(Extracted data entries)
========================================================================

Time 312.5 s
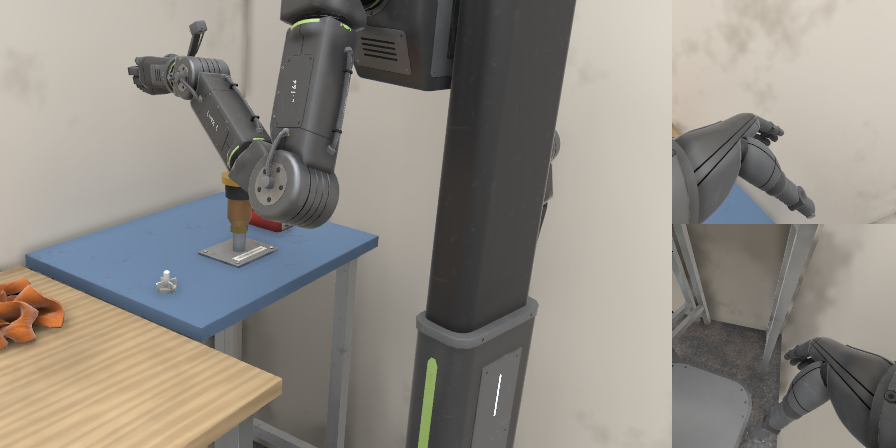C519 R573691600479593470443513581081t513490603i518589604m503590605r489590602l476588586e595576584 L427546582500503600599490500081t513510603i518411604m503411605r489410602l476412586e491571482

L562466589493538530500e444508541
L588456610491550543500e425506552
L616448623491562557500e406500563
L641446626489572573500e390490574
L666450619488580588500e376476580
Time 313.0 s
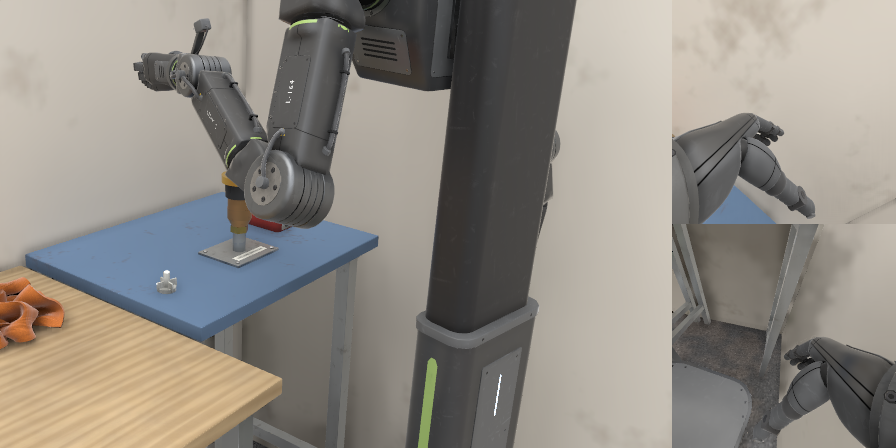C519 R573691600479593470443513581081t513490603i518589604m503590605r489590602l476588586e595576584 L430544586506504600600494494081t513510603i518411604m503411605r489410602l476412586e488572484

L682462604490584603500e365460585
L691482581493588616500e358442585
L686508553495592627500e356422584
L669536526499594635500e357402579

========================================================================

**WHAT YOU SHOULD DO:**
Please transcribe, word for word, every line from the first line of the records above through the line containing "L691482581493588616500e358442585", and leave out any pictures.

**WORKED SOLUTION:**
Time 312.5 s
C519 R573691600479593470443513581081t513490603i518589604m503590605r489590602l476588586e595576584 L427546582500503600599490500081t513510603i518411604m503411605r489410602l476412586e491571482

L562466589493538530500e444508541
L588456610491550543500e425506552
L616448623491562557500e406500563
L641446626489572573500e390490574
L666450619488580588500e376476580
Time 313.0 s
C519 R573691600479593470443513581081t513490603i518589604m503590605r489590602l476588586e595576584 L430544586506504600600494494081t513510603i518411604m503411605r489410602l476412586e488572484

L682462604490584603500e365460585
L691482581493588616500e358442585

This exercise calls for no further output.